• Présentation de "Filigranes"

    Présentation de "Filigranes" 

     

    Ce premier roman de la série "Lysandre Chalkhill" met en scène un futur très décalé, usant d'une uchronie, ou histoire alternative, selon plusieurs axes de divergences. L'ambiance est, curieusement, à la fois futuriste et rétro... la présentation ci-dessous vous permettra de comprendre pourquoi !

     

    Dans la petite ville de Saint Rioch de la Province Armorique Ouest, la vie suit son cours. Depuis 1961, l'année du tragique mais très lointain Soulèvement, la nouvelle humanité a appris à partager l'autorité avec les Résidents (des Intelligences Artificielles Biologiques) ainsi qu'à accepter les emprunts de corps humains exigés par ceux-ci.
    Lysandre, bien qu'elle soit de mère humaine-traditionnelle et de père lépido, a réussi à réaliser son rêve et travaille comme vétérinaire à la Clinique des Pas Perdus. Elle fait profil bas, masquant en permanence les ailes et les antennes qui trahissent son métissage, et vit heureuse dans la petite maison qu'elle partage avec son ami d'enfance, Népomucène, un jeune félide instituteur à Saint Rioch, et parfois aussi avec Naïs, la petite fille adoptive de ce dernier. L'enfant, comme tous les pupilles résidentiels de la ville, vit en effet principalement à l'orphelinat, où elle doit se soumettre aux réquisitions incessantes des Résidents.

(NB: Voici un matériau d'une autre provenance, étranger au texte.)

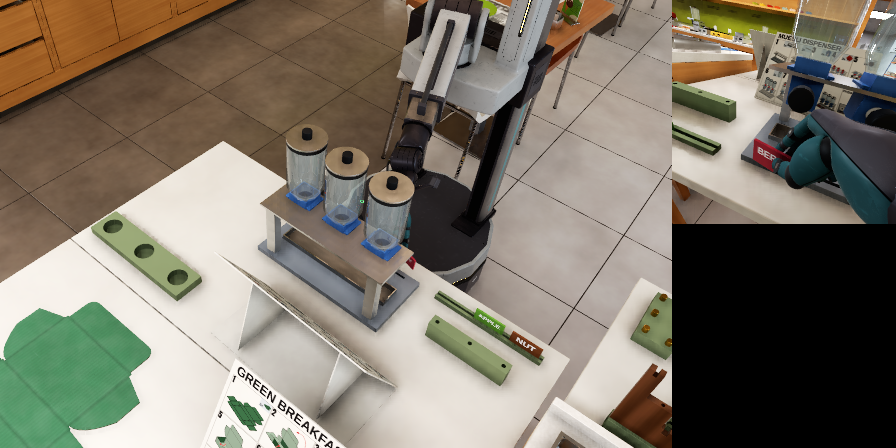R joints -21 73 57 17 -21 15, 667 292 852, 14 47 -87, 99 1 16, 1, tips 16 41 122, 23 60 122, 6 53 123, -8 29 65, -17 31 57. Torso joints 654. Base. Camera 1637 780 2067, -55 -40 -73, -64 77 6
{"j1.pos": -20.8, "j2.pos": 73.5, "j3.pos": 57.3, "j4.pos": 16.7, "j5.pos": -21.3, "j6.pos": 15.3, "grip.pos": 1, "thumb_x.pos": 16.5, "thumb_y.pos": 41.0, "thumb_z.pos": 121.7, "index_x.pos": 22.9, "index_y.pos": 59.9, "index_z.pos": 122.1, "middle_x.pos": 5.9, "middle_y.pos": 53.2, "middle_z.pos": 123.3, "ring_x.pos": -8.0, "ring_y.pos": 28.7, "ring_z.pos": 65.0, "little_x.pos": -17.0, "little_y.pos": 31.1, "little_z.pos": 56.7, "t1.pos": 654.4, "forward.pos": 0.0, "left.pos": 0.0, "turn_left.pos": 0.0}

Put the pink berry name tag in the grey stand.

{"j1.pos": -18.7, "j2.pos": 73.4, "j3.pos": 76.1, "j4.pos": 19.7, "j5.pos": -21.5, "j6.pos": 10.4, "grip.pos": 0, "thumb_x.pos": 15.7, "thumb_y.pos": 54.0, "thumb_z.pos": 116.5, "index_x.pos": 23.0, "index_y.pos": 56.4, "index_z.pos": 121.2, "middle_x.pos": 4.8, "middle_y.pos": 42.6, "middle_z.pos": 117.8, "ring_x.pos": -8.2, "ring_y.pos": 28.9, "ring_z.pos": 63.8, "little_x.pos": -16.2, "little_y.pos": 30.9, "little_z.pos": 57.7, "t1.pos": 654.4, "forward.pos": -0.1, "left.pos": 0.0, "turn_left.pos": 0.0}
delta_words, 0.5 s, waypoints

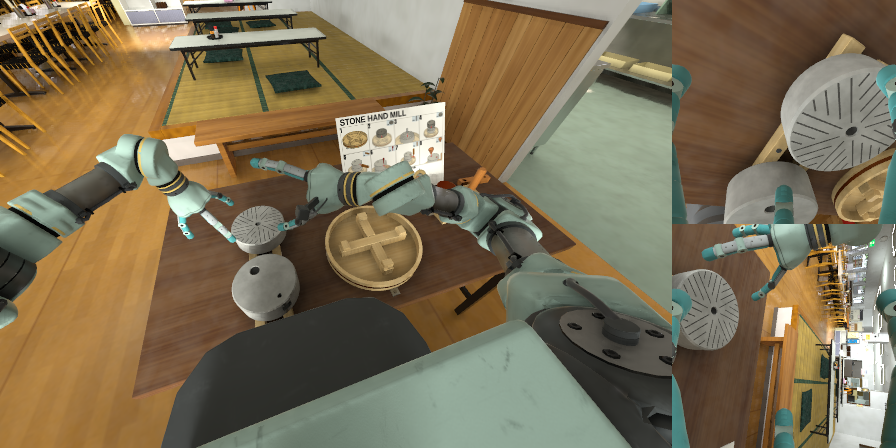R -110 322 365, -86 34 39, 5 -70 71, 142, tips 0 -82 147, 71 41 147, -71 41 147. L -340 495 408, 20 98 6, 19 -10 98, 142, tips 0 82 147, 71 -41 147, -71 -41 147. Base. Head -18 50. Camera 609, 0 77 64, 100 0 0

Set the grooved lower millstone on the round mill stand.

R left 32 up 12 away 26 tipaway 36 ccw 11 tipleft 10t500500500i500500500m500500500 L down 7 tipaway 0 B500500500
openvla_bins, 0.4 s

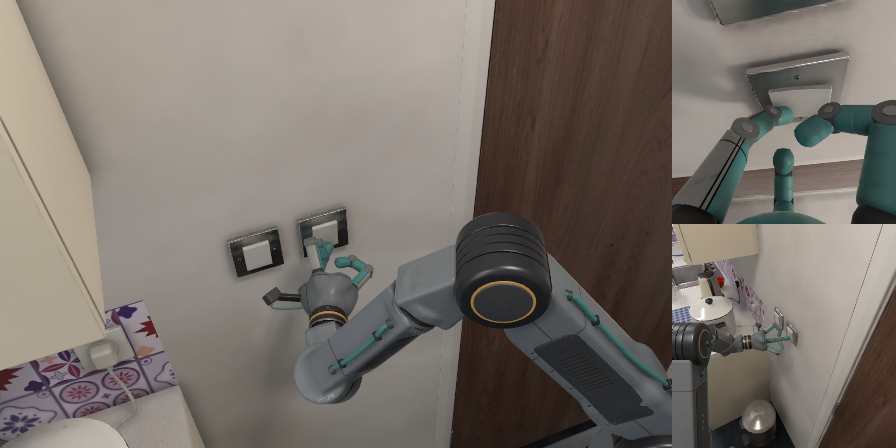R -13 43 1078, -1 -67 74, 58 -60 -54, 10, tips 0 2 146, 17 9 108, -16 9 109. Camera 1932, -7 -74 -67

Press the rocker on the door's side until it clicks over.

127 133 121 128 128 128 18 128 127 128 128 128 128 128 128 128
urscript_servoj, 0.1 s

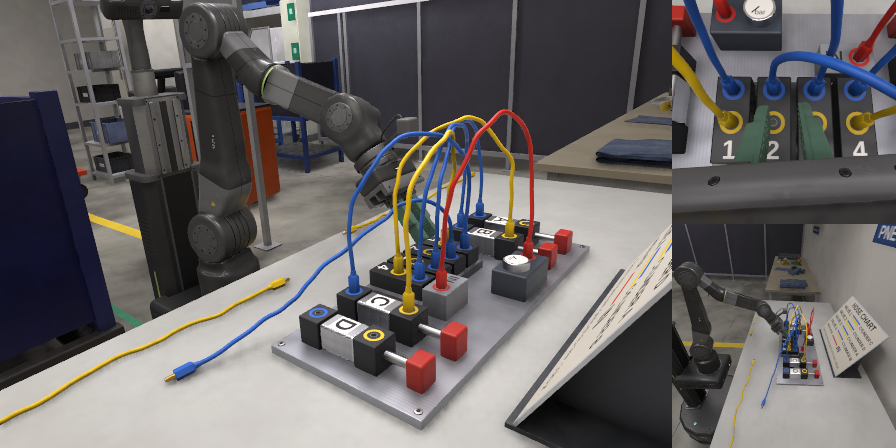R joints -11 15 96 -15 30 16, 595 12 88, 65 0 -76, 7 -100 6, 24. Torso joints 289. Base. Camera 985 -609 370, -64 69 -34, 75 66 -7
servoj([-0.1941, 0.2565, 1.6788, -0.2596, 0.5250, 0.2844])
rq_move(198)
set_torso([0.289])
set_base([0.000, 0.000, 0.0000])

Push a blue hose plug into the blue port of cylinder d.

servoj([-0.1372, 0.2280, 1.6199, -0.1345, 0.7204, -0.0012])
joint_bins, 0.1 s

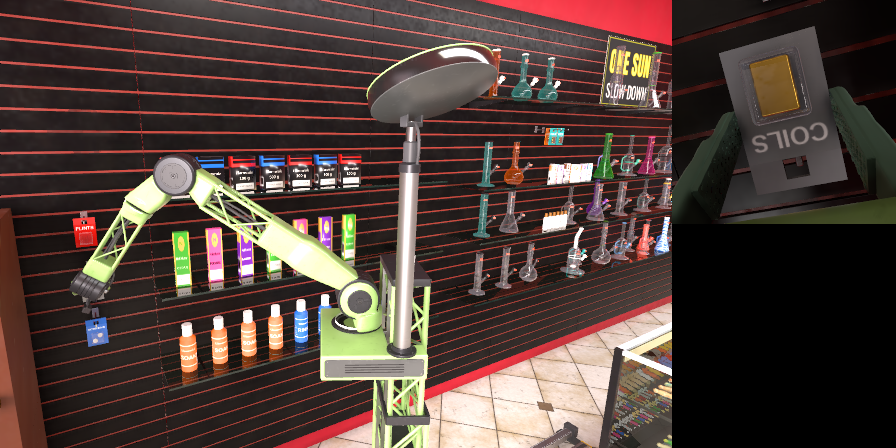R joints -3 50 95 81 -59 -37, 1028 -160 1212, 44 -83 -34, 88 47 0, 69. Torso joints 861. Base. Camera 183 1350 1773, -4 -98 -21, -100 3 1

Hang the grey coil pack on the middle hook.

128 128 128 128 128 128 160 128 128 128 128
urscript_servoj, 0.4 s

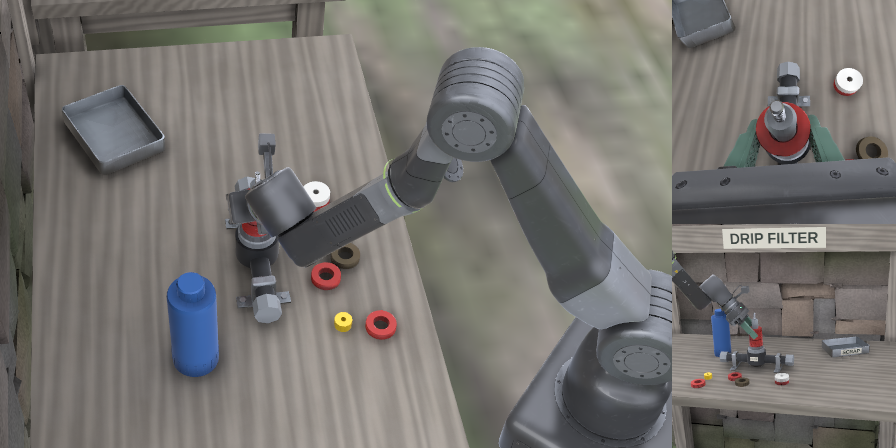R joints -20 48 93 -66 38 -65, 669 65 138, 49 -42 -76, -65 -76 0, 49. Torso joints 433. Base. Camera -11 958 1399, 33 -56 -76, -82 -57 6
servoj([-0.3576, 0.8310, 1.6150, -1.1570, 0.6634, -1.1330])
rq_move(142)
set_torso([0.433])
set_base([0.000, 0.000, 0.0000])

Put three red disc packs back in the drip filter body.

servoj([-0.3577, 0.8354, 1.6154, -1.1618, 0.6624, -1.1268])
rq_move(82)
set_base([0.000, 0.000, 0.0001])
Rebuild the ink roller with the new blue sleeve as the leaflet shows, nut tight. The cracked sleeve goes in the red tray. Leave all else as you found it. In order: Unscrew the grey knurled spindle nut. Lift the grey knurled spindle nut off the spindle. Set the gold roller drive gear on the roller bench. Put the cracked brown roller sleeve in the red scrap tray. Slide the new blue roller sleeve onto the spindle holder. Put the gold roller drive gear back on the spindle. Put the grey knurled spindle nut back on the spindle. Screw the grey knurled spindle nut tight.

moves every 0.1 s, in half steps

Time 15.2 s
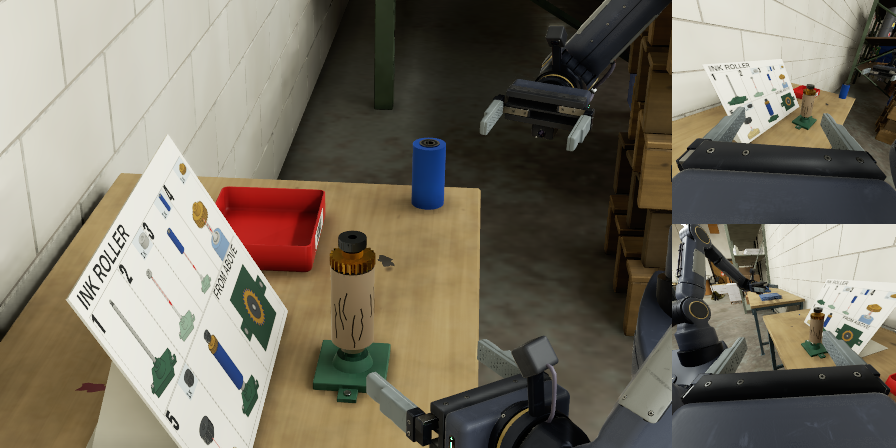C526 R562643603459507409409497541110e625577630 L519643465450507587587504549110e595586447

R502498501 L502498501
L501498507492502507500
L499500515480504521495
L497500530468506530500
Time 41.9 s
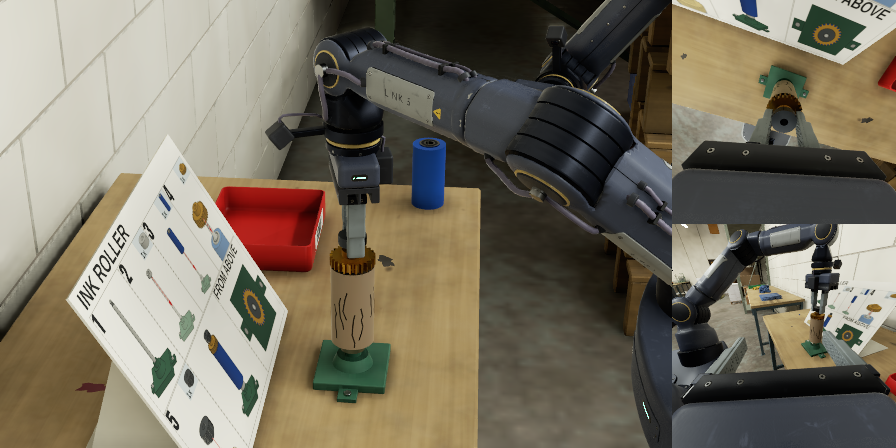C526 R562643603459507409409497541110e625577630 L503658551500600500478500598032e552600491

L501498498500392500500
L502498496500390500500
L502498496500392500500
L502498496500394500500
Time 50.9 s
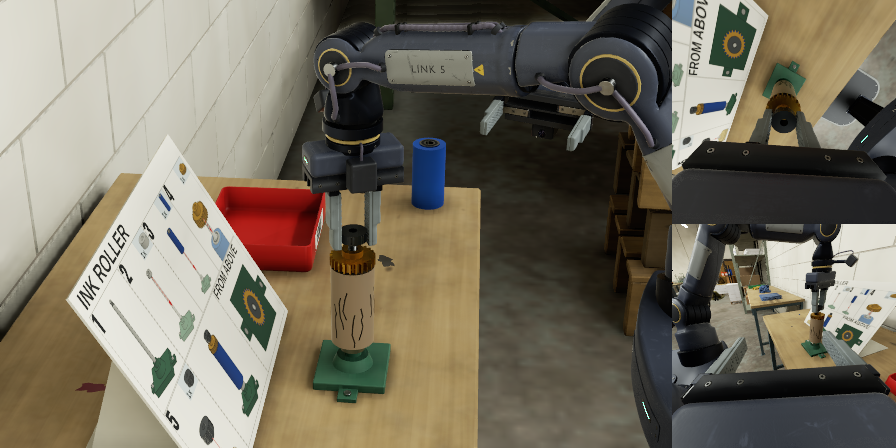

    Mais en ce début d'automne 2116, d'inhabituels événements viennent troubler l'existence un peu trop paisible de Lysandre, résignée à son sort de Basse-Caste. Des événements qui la pousseront dans ses derniers retranchements, ébranlant ses convictions et lui offrant ce que son cœur se défendait d'espérer...

    (extrait)

    "En 1961, suite à un accident lors de la création d’une nouvelle génération d’Intelligences Artificielles Biologiques, celles-ci sont devenues autonomes, développant un sens de la personne, une individualité et une envie de survivre à travers les corps qu’elles étaient sensé soigner ou contrôler.
    Pendant une terrible période qui dura quatre longues années, le Soulèvement, les Intelligences Biologiques prirent peu à peu possession du monde. Ces intelligences, avides de connaissances, puisèrent dans les mémoires de leurs hôtes, devenant de plus en plus savantes, se perfectionnant et se spécialisant.
    Afin d’anéantir toute possibilité de représailles futures, les Intelligences Biologiques utilisèrent les travaux de recherche du Dr Stevano sur le gène de la créativité, ainsi que ceux du Dr Blum sur la propagation aérienne des correcteurs génétiques, créant une pandémie qui priva définitivement chaque humain de toute capacité créative.
    Entre les morts causées par la mutation, les humains empruntés par les Intelligences Biologiques et les suicides d’hommes et de femmes au désespoir de ne plus pouvoir composer, peindre, écrire, sculpter, dessiner, inventer, l’humanité fut tragiquement décimée…
    Les Intelligences Biologiques décidèrent alors de libérer les programmes confidentiels, encore à un stade très débutant, menés pour la création d’humains variants, des humains qui seraient capables de s’adapter à la vie sur d’autres planètes que la Terre. N’étant pas pénalisées par notre sens éthique, les Intelligences jugèrent que la diversité raciale ne pouvait être que bénéfique à l’humanité.
    C’est ainsi que naquirent, de mères humaines initiales (que nous appellerions de nos jours “humaines-traditionnelles”) les premières générations de néo-humains : lépidos, exos, avès, nocto, félides, etc.
    Fort heureusement pour nous, les Intelligences Biologiques comprirent très vite que leur survie serait encore mieux assurée par la collaboration avec les êtres humains. Leur nature (tout autant dénuée de vices que de vertus) ne les poussant pas à la domination totale, mais étant caractérisée par la soif d’exister, les Intelligences Biologiques, en particulier les plus brillantes, celles ayant accumulé le plus de savoir et de sagesse, décidèrent de proposer un compromis aux humains. Ceux-ci acceptèrent avec un soulagement proportionnel à leur hantise de voir leur espèce (et même déjà “leurs espèces” à l’époque) disparaître à tout jamais.
    C’est ainsi que furent signés les Accords de l’Abonnissement, par lesquels les "Résidents” se réservaient la possibilité de mener une existence, fût-elle en pointillés..."

     

    (Ce livre est le tome 1 de série Lysandre Chalkhill)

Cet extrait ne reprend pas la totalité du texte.